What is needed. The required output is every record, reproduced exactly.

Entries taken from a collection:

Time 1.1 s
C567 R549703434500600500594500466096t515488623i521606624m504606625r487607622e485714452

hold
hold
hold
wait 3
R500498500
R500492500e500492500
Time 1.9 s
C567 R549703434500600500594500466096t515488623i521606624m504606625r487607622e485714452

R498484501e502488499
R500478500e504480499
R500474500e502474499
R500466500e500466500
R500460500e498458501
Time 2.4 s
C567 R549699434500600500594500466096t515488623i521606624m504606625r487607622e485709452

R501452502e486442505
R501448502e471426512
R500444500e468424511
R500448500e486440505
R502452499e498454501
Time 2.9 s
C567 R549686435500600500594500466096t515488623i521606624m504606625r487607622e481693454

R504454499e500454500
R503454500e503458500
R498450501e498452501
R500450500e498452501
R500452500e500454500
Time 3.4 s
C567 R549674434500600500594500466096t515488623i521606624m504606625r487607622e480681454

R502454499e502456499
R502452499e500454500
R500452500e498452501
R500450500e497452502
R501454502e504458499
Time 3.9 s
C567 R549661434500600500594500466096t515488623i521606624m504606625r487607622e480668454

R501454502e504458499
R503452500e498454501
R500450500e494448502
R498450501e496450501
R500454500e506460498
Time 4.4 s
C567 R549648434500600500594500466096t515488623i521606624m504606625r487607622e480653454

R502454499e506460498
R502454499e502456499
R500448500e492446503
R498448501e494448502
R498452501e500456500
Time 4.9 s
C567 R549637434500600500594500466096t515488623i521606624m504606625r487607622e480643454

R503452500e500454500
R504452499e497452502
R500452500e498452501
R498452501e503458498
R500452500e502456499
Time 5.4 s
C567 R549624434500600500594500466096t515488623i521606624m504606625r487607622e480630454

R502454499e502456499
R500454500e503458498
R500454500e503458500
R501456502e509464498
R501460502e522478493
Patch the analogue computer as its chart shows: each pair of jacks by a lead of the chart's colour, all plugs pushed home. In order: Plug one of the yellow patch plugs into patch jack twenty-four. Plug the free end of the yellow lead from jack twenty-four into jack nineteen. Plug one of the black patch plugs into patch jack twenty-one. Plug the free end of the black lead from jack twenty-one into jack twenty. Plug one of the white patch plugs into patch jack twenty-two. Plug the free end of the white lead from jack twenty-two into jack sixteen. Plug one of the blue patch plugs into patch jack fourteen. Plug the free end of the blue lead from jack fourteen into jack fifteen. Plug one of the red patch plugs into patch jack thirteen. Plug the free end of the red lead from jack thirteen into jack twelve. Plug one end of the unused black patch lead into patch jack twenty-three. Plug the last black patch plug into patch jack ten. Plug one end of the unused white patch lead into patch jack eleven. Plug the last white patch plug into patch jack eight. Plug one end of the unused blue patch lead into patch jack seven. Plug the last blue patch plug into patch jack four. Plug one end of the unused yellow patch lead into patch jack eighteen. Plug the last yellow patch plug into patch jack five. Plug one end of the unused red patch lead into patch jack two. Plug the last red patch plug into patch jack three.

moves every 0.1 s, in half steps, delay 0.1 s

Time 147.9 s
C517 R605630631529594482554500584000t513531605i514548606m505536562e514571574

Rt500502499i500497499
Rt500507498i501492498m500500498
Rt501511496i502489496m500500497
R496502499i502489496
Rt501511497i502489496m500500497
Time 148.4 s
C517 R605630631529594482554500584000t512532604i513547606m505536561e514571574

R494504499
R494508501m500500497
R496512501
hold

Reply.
Time 1.1 s
C567 R549703434500600500594500466096t515488623i521606624m504606625r487607622e485714452

hold
hold
hold
wait 3
R500498500
R500492500e500492500
Time 1.9 s
C567 R549703434500600500594500466096t515488623i521606624m504606625r487607622e485714452

R498484501e502488499
R500478500e504480499
R500474500e502474499
R500466500e500466500
R500460500e498458501
Time 2.4 s
C567 R549699434500600500594500466096t515488623i521606624m504606625r487607622e485709452

R501452502e486442505
R501448502e471426512
R500444500e468424511
R500448500e486440505
R502452499e498454501
Time 2.9 s
C567 R549686435500600500594500466096t515488623i521606624m504606625r487607622e481693454

R504454499e500454500
R503454500e503458500
R498450501e498452501
R500450500e498452501
R500452500e500454500
Time 3.4 s
C567 R549674434500600500594500466096t515488623i521606624m504606625r487607622e480681454

R502454499e502456499
R502452499e500454500
R500452500e498452501
R500450500e497452502
R501454502e504458499
Time 3.9 s
C567 R549661434500600500594500466096t515488623i521606624m504606625r487607622e480668454

R501454502e504458499
R503452500e498454501
R500450500e494448502
R498450501e496450501
R500454500e506460498
Time 4.4 s
C567 R549648434500600500594500466096t515488623i521606624m504606625r487607622e480653454

R502454499e506460498
R502454499e502456499
R500448500e492446503
R498448501e494448502
R498452501e500456500
Time 4.9 s
C567 R549637434500600500594500466096t515488623i521606624m504606625r487607622e480643454

R503452500e500454500
R504452499e497452502
R500452500e498452501
R498452501e503458498
R500452500e502456499
Time 5.4 s
C567 R549624434500600500594500466096t515488623i521606624m504606625r487607622e480630454

R502454499e502456499
R500454500e503458498
R500454500e503458500
R501456502e509464498
R501460502e522478493
Patch the analogue computer as its chart shows: each pair of jacks by a lead of the chart's colour, all plugs pushed home. In order: Plug one of the yellow patch plugs into patch jack twenty-four. Plug the free end of the yellow lead from jack twenty-four into jack nineteen. Plug one of the black patch plugs into patch jack twenty-one. Plug the free end of the black lead from jack twenty-one into jack twenty. Plug one of the white patch plugs into patch jack twenty-two. Plug the free end of the white lead from jack twenty-two into jack sixteen. Plug one of the blue patch plugs into patch jack fourteen. Plug the free end of the blue lead from jack fourteen into jack fifteen. Plug one of the red patch plugs into patch jack thirteen. Plug the free end of the red lead from jack thirteen into jack twelve. Plug one end of the unused black patch lead into patch jack twenty-three. Plug the last black patch plug into patch jack ten. Plug one end of the unused white patch lead into patch jack eleven. Plug the last white patch plug into patch jack eight. Plug one end of the unused blue patch lead into patch jack seven. Plug the last blue patch plug into patch jack four. Plug one end of the unused yellow patch lead into patch jack eighteen. Plug the last yellow patch plug into patch jack five. Plug one end of the unused red patch lead into patch jack two. Plug the last red patch plug into patch jack three.

moves every 0.1 s, in half steps, delay 0.1 s

Time 147.9 s
C517 R605630631529594482554500584000t513531605i514548606m505536562e514571574

Rt500502499i500497499
Rt500507498i501492498m500500498
Rt501511496i502489496m500500497
R496502499i502489496
Rt501511497i502489496m500500497
Time 148.4 s
C517 R605630631529594482554500584000t512532604i513547606m505536561e514571574

R494504499
R494508501m500500497
R496512501
hold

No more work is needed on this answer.